The past perfect tense is used to talk about actions that were completed before some point in the past. The past perfect tense is used for talking about something that happened before something else.

Example:

John had already eaten when Sarah arrived at his house.

When he arrived to the train station, the train had left.

There are two actions in this sentence: eating and arriving. Eating is in the past perfect and arriving is in the past simple, so we know that eating was completed first. When there are two verbs in a sentence, one in the past simple and the other in the past perfect, then the past perfect action finished before the past simple action.

Forming the Past Perfect tense

The past perfect tense is formed by using had + past participle

Forming negative sentences in the past perfect

The helping verb in the past perfect is always had. To make a negative, put not after the helping verb had.

Examples:

Petra hadn’t eaten all night so she was starving.

Paul had not studied French before he went to Paris.

They had not seen each other for many years.

Forming questions in the past perfect

To make a question in the past perfect, put had before the subject.

Examples:

Had they dated long before they got married?

How long had Robert lived in San Francisco by then?

Passive in the past perfect

To make a passive sentence in the past perfect, use be in past perfect (had been) and then the perfect form of the main verb.

The city had been defended by the brave men.

The window had been broken by a little boy.

Three banks had been robbed by those prisoners.
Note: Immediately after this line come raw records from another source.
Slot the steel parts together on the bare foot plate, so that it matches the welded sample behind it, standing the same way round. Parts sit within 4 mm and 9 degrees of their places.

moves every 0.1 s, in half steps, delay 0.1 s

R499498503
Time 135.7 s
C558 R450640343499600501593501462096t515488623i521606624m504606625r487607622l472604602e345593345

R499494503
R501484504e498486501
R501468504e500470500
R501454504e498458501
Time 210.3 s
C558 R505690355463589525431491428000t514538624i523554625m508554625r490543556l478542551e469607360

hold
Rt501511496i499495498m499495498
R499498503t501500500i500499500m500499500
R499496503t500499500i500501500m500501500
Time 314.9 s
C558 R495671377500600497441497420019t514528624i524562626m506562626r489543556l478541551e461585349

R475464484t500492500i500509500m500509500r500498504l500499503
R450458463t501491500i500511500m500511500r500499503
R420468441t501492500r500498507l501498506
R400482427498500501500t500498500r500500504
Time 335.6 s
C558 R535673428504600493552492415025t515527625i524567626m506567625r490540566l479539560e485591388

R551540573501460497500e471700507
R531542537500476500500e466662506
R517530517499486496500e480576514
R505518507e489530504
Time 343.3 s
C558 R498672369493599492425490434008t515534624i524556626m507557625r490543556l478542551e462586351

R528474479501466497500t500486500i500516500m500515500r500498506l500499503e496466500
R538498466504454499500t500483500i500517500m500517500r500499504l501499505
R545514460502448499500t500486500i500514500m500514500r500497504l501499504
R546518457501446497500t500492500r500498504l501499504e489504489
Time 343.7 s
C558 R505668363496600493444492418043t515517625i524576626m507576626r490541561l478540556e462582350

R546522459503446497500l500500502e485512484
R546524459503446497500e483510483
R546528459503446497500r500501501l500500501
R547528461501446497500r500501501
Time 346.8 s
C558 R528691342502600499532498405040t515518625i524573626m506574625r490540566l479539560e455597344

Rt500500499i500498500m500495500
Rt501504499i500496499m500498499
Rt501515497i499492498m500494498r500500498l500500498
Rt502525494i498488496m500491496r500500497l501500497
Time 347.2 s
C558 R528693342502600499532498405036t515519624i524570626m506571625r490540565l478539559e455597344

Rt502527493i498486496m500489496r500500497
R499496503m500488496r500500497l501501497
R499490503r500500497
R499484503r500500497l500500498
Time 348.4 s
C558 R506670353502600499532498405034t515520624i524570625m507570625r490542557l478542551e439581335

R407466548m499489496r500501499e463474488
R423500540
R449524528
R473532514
Contraction with Past Perfect

When we use the Past Perfect in speaking, we often contract the subject and the auxiliary verb. We also sometimes do this in informal writing:

I’d eaten already.

They’d gone to the shop.

In negative sentences, we may contract the auxiliary verb and “not”:

I hadn’t finished my meal.

Peter hadn’t had a day off for a long time.

Signal words

The past perfect is often used with words such as before, until, previously, etc. One word that is very common with the past perfect is by.

By the evening, the rain had stopped.

By the end of the semester, Ryan had completed all his prerequisites.

When to Use the Past Perfect

When you are talking about some point in the past and want to reference an event that happened even earlier, using the past perfect is used to convey the sequence of the events. Writing an entire paragraph with every verb in the past perfect tense is very unusual.

When Not to Use the Past Perfect

Do not use the past perfect when you are not trying to convey some sequence of events.  If there is no context, so the past perfect does not make sense.